Racconta di una donna questa storia.
Di una donna dalle vesti leggere e il sorriso a denti stretti.
Racconta di lei che è stata bambina in mezzo al grano e alla polvere, che fu ragazza dentro ad una minigonna troppo corta e sopra un motorino acceso, di quello che di lei è rimasto e di ciò che oggi compone i frammenti di una vita ancora aggrappata a qualche scoglio.
Quelle minuscole parti d'anima e corpo che ha sparso come pioggia nei lunghi viali dove si è smarrita negli anni.
Si guarda allo specchio e cerca le cicatrici.
Trova Milano nelle sue gambe e la sua metrò sporca ed affollata, trova la strada che porta in centro e lo svincolo 27.
Trova Roma sulle sue braccia e la sua leggerezza d'amianto, gli specchi rotti, la cocaina e i locali costosi e platinati dal nulla.
Trova Palermo dentro i suoi occhi cenere e come fosse un miraggio vede acqua fresca e farfalle nei vicoli siciliani.

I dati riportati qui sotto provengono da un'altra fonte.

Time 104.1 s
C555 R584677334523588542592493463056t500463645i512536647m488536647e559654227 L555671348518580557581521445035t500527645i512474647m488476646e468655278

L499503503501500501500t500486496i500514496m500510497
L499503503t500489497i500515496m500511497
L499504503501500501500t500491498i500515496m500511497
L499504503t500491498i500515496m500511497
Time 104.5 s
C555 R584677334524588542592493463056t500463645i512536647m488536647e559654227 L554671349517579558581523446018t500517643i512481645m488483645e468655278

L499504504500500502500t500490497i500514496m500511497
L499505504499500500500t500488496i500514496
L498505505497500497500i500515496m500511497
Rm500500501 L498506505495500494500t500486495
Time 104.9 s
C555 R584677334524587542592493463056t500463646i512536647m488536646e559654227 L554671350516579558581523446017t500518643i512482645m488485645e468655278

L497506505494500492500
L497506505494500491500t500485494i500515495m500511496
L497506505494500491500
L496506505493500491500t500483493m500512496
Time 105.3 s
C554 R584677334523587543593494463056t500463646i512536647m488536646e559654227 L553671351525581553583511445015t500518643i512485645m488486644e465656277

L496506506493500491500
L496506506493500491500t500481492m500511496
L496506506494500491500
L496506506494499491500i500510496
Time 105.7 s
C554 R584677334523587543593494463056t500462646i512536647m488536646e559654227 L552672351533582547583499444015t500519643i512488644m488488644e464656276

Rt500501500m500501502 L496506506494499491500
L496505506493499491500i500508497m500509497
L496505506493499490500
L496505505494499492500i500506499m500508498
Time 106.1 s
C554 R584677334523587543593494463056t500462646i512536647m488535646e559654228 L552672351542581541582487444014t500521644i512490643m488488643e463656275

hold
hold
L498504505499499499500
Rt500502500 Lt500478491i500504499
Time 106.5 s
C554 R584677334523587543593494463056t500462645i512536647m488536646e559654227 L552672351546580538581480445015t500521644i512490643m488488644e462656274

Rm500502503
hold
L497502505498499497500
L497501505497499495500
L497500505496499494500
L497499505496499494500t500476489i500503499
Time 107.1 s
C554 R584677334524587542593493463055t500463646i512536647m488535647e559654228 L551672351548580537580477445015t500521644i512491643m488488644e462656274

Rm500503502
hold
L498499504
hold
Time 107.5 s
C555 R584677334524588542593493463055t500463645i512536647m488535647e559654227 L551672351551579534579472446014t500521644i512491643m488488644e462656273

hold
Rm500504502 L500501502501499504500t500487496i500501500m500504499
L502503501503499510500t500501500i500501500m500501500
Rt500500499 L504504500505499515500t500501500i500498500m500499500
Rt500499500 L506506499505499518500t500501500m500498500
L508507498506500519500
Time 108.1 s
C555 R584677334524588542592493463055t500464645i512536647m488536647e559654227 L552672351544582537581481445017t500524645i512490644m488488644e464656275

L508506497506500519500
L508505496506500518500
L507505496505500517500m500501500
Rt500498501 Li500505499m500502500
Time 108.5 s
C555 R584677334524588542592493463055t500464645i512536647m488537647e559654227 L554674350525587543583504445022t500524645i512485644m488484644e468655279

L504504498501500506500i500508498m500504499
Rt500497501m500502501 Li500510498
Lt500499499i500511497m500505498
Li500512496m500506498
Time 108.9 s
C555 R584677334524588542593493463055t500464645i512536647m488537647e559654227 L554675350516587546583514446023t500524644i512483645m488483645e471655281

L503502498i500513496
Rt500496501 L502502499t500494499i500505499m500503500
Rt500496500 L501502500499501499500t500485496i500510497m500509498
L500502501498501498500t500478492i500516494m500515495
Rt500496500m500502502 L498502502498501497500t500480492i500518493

Guarda le sue mani e trova il presente.
Trova Torino insieme a graffi e lividi sottopelle.
Questa donna porta un nome che non ricorda.
Porta addosso identità confuse e arrabbiate.
Nomignoli dei giri dello spaccio e della prostituzione.
Sono lì addosso a lei che inzuppano i suoi abiti come fossero acqua salata.
Fuma amarezza, boccate intense di caffè forte e sigarette rosse.
Legge poesie per nutrirsi perché per mangiare le servirebbe un almanacco come promemoria.
Ha visto passare moltitudini di treni qua nella periferia piemontese.
Ha visto fuggir via veloci gli odori e i cappelli delle signore snob.
I jeans arruffati e i panini arrangiati di giovani in viaggio verso nuovi miraggi.
Ha visto passare anche se stessa.
Si è vista dentro le carrozze lise dagli anni.
Diretta all'inferno però e con addosso i biglietti del suo tonare e andare continuo.
Delle rose conserva le spine nei barattoli di maionese vuote da mesi e dei racconti solo prologhi tristi conserva tra le mutande e le calze in basso, vicino al letto.
Alle volte, di notte si chiama da sola.
Si da sempre il solito nome.
Rosa del Deserto.
Anche se non c'è mai stata lei lo sa di essere come le dune.
Un eterno ballare tra il cielo e la sabbia ma un continuo stagnare nello stesso identico involucro.
Come le dune lei danza, cammina e calpesta ma rimane immobile la dove Dio l'ha messa.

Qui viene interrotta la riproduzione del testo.